YAML (.yml), using yaml::yaml.load()
Clipboard import, using utils::read.table()
with row.names = FALSE
Google Sheets, as Comma-separated data (.csv)
GraphPad Prism (.pzfx) using pzfx::read_pzfx()
import
attempts to standardize the return value from the various import functions to the extent possible, thus providing a uniform data structure regardless of what import package or function is used. It achieves this by storing any optional variable-related attributes at the variable level (i.e., an attribute for mtcars$mpg
is stored in attributes(mtcars$mpg)
rather than attributes(mtcars)
). If you would prefer these attributes to be stored at the data.frame-level (i.e., in attributes(mtcars)
), see gather_attrs()
.
After importing metadata-rich file formats (e.g., from Stata or SPSS), it may be helpful to recode labelled variables to character or factor using characterize()
or factorize()
respectively.
A data frame. If setclass
is used, this data frame may have additional class attribute values, such as “tibble” or “data.table”.
For serialization formats (.R, .RDS, and .RData), please note that you should only load these files from trusted sources. It is because these formats are not necessarily for storing rectangular data and can also be used to store many things, e.g. code. Importing these files could lead to arbitary code execution. Please read the security principles by the R Project (Plummer, 2024). When importing these files via rio
, you should affirm that you trust these files, i.e. trust = TRUE
. See example below. If this affirmation is missing, the current version assumes trust
to be true for backward compatibility and a deprecation notice will be printed. In the next major release (2.0.0), you must explicitly affirm your trust when importing these files.

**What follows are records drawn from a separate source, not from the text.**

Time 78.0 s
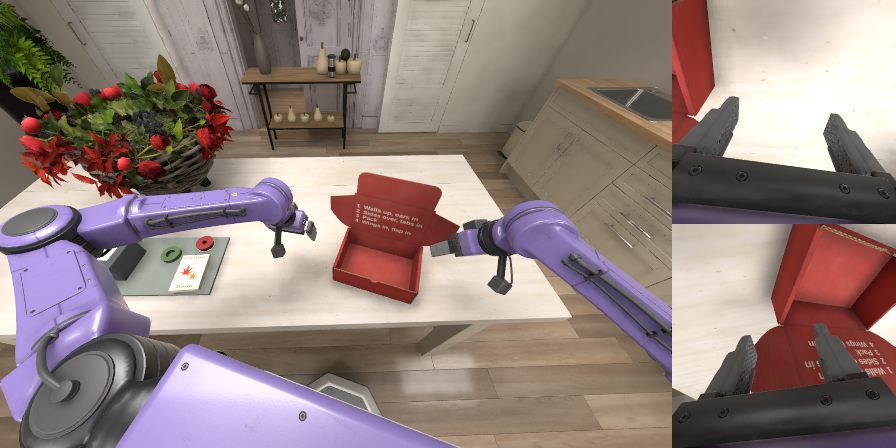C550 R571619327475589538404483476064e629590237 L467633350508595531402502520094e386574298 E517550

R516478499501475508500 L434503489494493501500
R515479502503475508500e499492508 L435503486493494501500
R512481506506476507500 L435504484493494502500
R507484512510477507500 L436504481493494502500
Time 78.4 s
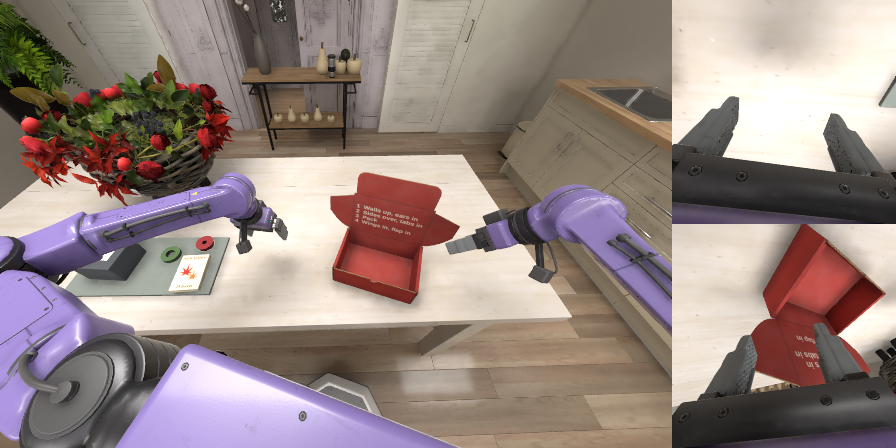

For compressed archives (zip and tar, where a compressed file can contain multiple files), it is possible to come to a situation where the parameter which
is used twice to indicate two different concepts. For example, it is unclear for .xlsx.zip
whether which
refers to the selection of an exact file in the archive or the selection of an exact sheet in the decompressed Excel file. In these cases, rio
assumes that which
is only used for the selection of file. After the selection of file with which
, rio
will return the first item, e.g. the first sheet.
Please note, however, .gz
and .bz2
(e.g. .xlsx.gz
) are compressed, but not archive format. In those cases, which
is used the same way as the non-compressed format, e.g. selection of sheet for Excel.
For csv and txt files with row names exported from export()

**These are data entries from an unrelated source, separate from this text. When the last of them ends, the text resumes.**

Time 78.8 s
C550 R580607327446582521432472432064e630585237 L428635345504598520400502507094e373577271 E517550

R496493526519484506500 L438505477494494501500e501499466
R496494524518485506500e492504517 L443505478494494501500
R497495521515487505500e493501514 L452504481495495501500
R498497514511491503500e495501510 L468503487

, it may be helpful to specify row.names
as the column of the table which contain row names. See example below.
Plummer, M (2024). Statement on CVE-2024-27322. https://blog.r-project.org/2024/05/10/statement-on-cve-2024-27322/
import_list()
, characterize()
, gather_attrs()
, export()
, convert()
## For demo, a temp. file path is created with the file extension .csv
csv_file <- tempfile(fileext = ".csv")
## .xlsx
xlsx_file <- tempfile(fileext = ".xlsx")
## create CSV to import
export(iris, csv_file)
## specify `format` to override default format: see export()
export(iris, xlsx_file, format = "csv")
## basic
import(csv_file)
## You can certainly import your data with the file name, which is not a variable:
## import("starwars.csv"); import("mtcars.xlsx")
## Override the default format
## import(xlsx_file) # Error, it is actually not an Excel file
import(xlsx_file, format = "csv")
## import CSV as a `data.table`
import(csv_file, setclass = "data.table")
## import CSV as a tibble (or "tbl_df")
import(csv_file, setclass = "tbl_df")
## pass arguments to underlying import function
## data.table::fread is the underlying import function and `nrows` is its argument
import(csv_file, nrows = 20)
## data.table::fread has an argument `data.table` to set the class explicitely to data.table. The
## argument setclass, however, takes precedents over such undocumented features.
class(import(csv_file, setclass = "tibble", data.table = TRUE))
## the default import class can be set with options(rio.import.class = "data.table")
## options(rio.import.class = "tibble"), or options(rio.import.class = "arrow")
## Security
rds_file <- tempfile(fileext = ".rds")
export(iris, rds_file)
## You should only import serialized formats from trusted sources
## In this case, you can trust it because it's generated by you.